EGLIN AIR FORCE BASE, Fla. – At 97, retired Lt. Col. Richard Cole can still fly and land a vintage B-25 with a wide grin and a wave out the cockpit window to amazed onlookers.

David Thatcher, 91, charms admiring World War II history buffs with detailed accounts of his part in the 1942 Doolittle Raid on Tokyo, in which he earned a Silver Star.

Retired Lt. Col. Edward Saylor, 93, still gets loud laughs from crowds for his one liners about the historic bombing raid 71 years ago Thursday that helped to boost a wounded nation's morale in the aftermath of Japan's attack on Pearl Harbor.

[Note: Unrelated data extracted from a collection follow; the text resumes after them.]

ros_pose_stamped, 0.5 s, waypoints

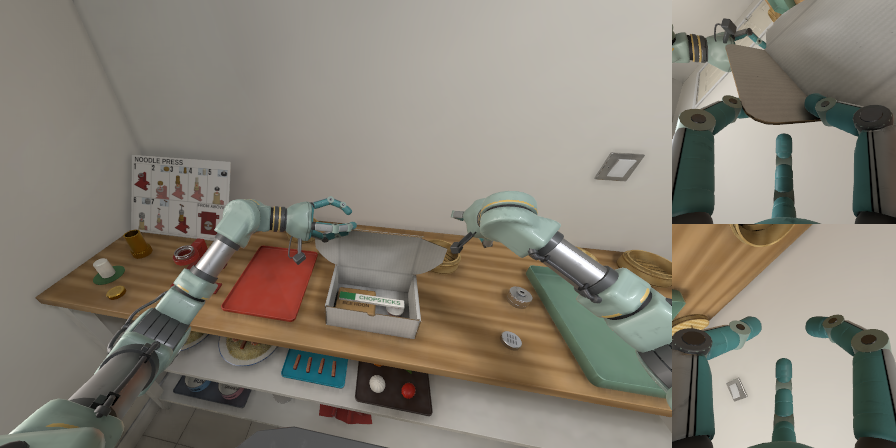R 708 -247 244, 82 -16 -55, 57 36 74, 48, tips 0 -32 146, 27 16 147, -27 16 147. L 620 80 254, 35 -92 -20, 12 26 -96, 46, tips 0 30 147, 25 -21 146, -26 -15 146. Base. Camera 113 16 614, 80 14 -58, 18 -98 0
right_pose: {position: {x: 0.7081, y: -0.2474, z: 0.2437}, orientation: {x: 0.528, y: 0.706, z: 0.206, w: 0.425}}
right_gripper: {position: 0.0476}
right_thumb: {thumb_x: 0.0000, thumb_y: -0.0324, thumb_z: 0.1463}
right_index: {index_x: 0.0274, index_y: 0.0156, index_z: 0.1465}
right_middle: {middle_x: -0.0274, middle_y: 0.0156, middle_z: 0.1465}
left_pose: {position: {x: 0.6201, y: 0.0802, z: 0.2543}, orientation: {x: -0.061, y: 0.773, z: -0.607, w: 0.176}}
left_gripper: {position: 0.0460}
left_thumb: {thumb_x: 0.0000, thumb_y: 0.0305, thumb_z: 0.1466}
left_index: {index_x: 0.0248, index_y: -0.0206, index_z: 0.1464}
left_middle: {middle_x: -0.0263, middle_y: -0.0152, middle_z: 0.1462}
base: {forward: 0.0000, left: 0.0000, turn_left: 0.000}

Cole, Thatcher and Saylor -- three of the four surviving crew members from the history-making bombing run -- are at Eglin Air Force Base in the Florida Panhandle for a final public reunion of the Doolittle Raiders. They decided to meet at Eglin because it is where they trained for their top-secret mission in the winter of 1942, just weeks after the Japanese devastated the American fleet at Pearl Harbor.

The fourth surviving raider, 93-year-old Robert Hite, could not make the event.

"At the time of the raid, you know the war was on and it was just a mission we went on, we were lucky enough to survive it but it didn't seem like that big of a deal at the time. I spent the rest of the war in Europe and with the guys in Normandy and taking bodies out of airplanes and stuff and I didn't feel like a hero," Saylor said Wednesday following a ceremony in which an F-35 Joint Strike Fighter maintenance hangar at the base was named in his honor.

Saylor joked with the audience of young airmen and local dignitaries.

"My reaction when I out found out we were bombing Japan from an aircraft carrier was that it was too far to swim back home so we might as well go ahead with it," he said.

The 16 planes, loaded with one-ton bombs, took off from the aircraft carrier on less than 500 feet of runway. They had only enough fuel to drop their bombs and try to land in China with the hope that the Chinese would help them to safety.

"We were all pretty upbeat about it, we didn't have any bad thoughts about what was going to happen. We just did what we had to do," said Cole, who was Doolittle's co-pilot.

Wednesday's event at the base is part of a weeklong series of activities planned by the military and community leaders to honor the men.

Thomas Casey, business manager for the Raiders and a longtime fan of the men, said the four survivors have decided they can no longer keep up with the demands of group public appearances.

"The mission ends here in Fort Walton Beach on Saturday night, but their legacy starts then," he said.

Casey said he hopes everyone who has had a chance to interact with the men will keep their legacy alive. "I want them to tell the story to their children, their grandchildren, their neighbors and keep their story going because their story is worthwhile telling."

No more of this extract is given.